I am no seer, but I do see things.  I am no prophet, but I do read the times through the words and visions of the prophets.  I am no doom-sayer, but I do glimpse signs of warning at every turn, as did the Roman Catholic Cardinal Francis George (1937 – 2015) who said of this and future generations:

I expect to die in my bed, my successor will die in prison and his successor will die a martyr in the public square.  His successor will pick up the shards of a ruined society and slowly help rebuild civilization, as the church has done so often in human history.1

Cardinal George denied that this was a prophetic utterance, but I think otherwise.  Time will tell.  But, if prophecy is Godly social commentary — the world seen and judged through God’s eyes, if prophecy is Godly warning about what will likely transpire if the course of a people does not change, then this statement may well be prophetic.  Time will tell.  But time may be what we do not have in abundance; time may be growing short.

I am convinced that one of the most pressing challenges facing the Church is the formation of confessors and martyrs:  people who know the truth, people who will confess the truth before the world and its powers regardless of the personal cost, people who will die for the truth with the words, “Jesus is Lord” and “Father, forgive them, for they know not what they do,” on their lips.  It is time for such formation and for such people.

I expect to die in my bed, my successor will die in prison and his successor will die a martyr in the public square.

Such things do not happen overnight; there is a slow but accelerating progression.  Culture moves the Church from influential to tolerated, from tolerated to marginalized, from marginalized to silenced, from silenced to criminalized, from criminalized to exiled, from exiled to martyred.

I think we must do two things at once now:  pray to God that this is not the path we are on, and prepare — for God’s sake — as if it is.

The truth:  that’s the key to the formation of confessors and martyrs — the truth.  And here we must reckon with and answer Pilate’s question:  “What is truth?”  Where is truth to be found?

Isaiah 51:1 (ESV): “Listen to me, you who pursue righteousness, 

you who seek the Lord: 

  look to the rock from which you were hewn, 

and to the quarry from which you were dug. 

The truth rarely lies on the surface; you have to dig for it, you have to excavate it.  And people are digging today; all around us people are digging, looking for truth.  But mostly they are digging shallow holes, dry wells, broken cisterns that won’t hold water.

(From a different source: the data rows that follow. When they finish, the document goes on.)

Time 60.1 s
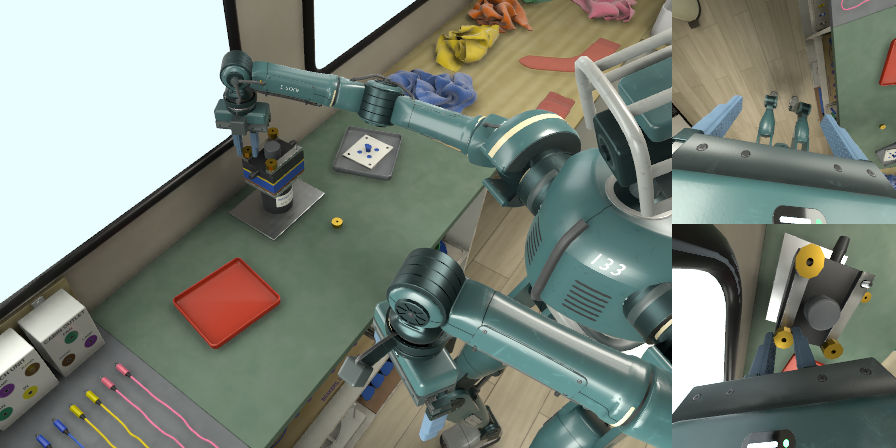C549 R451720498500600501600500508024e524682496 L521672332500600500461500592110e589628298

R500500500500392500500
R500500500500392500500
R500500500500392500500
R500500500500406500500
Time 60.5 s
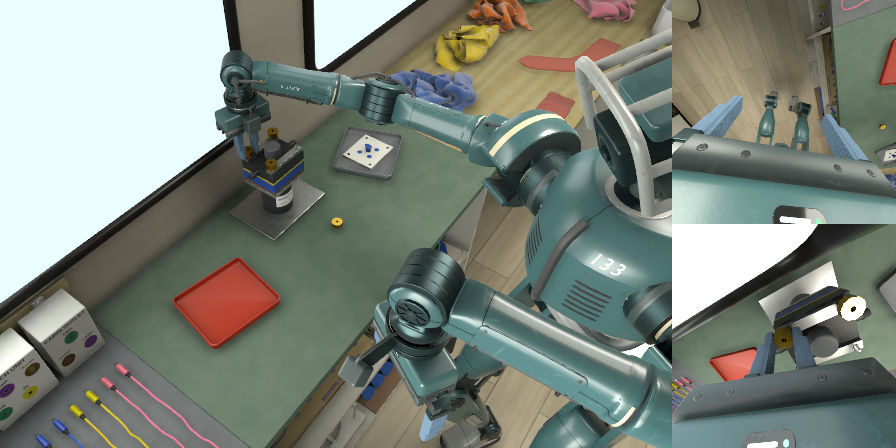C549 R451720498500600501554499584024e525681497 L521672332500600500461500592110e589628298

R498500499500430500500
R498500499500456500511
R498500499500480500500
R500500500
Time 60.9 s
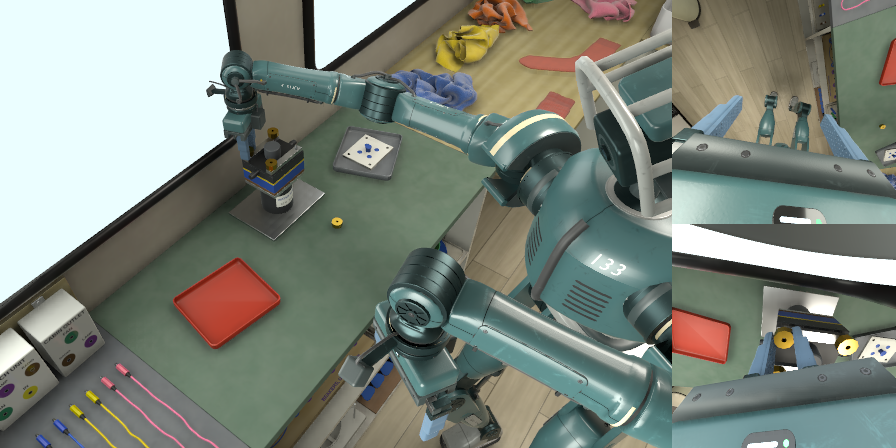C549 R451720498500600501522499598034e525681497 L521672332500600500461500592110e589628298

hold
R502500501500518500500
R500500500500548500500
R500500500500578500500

Isaiah 51:1 (ESV): “Listen to me, you who pursue righteousness, 

you who seek the Lord: 

  look to the rock from which you were hewn, 

and to the quarry from which you were dug. 

Disciples, confessors, martyrs:  these have to dig deeper; these have to strike rock.  Even that image is not quite right.  It is God who has done the excavation; it is God who has hewn us out of the rock; it is God who has quarried us.  Our task is to remember what God has done, to reckon who we are, and look to the rock from which we were hewn.

Isaiah 51:2 (ESV): Look to Abraham your father 

and to Sarah who bore you; 

  for he was but one when I called him, 

that I might bless him and multiply him. 

This is the rock from which we were hewn, the quarry from which we were dug:  Abraham, Sarah, and the covenant God made with them to bless them and to make them a blessing to all nations.  This is our story, the story we are to confess before the world:  the story of how God did not abandon the world to its own corruption, but chose a people through whom he would redeem and restore the world, a people through whom God’s justice would shine forth as a light to all peoples, a people through whom God’s righteousness would be displayed and God’s salvation made manifest:

Isaiah 51:4–6 (ESV): Give attention to me, my people, 

and give ear to me, my nation; 

  for a law will go out from me, 

and I will set my justice for a light to the peoples. 

 5  My righteousness draws near, 

my salvation has gone out, 

and my arms will judge the peoples; 

  the coastlands hope for me, 

and for my arm they wait. 

 6  Lift up your eyes to the heavens, 

and look at the earth beneath; 

  for the heavens vanish like smoke, 

the earth will wear out like a garment, 

and they who dwell in it will die in like manner; 

  but my salvation will be forever, 

and my righteousness will never be dismayed. 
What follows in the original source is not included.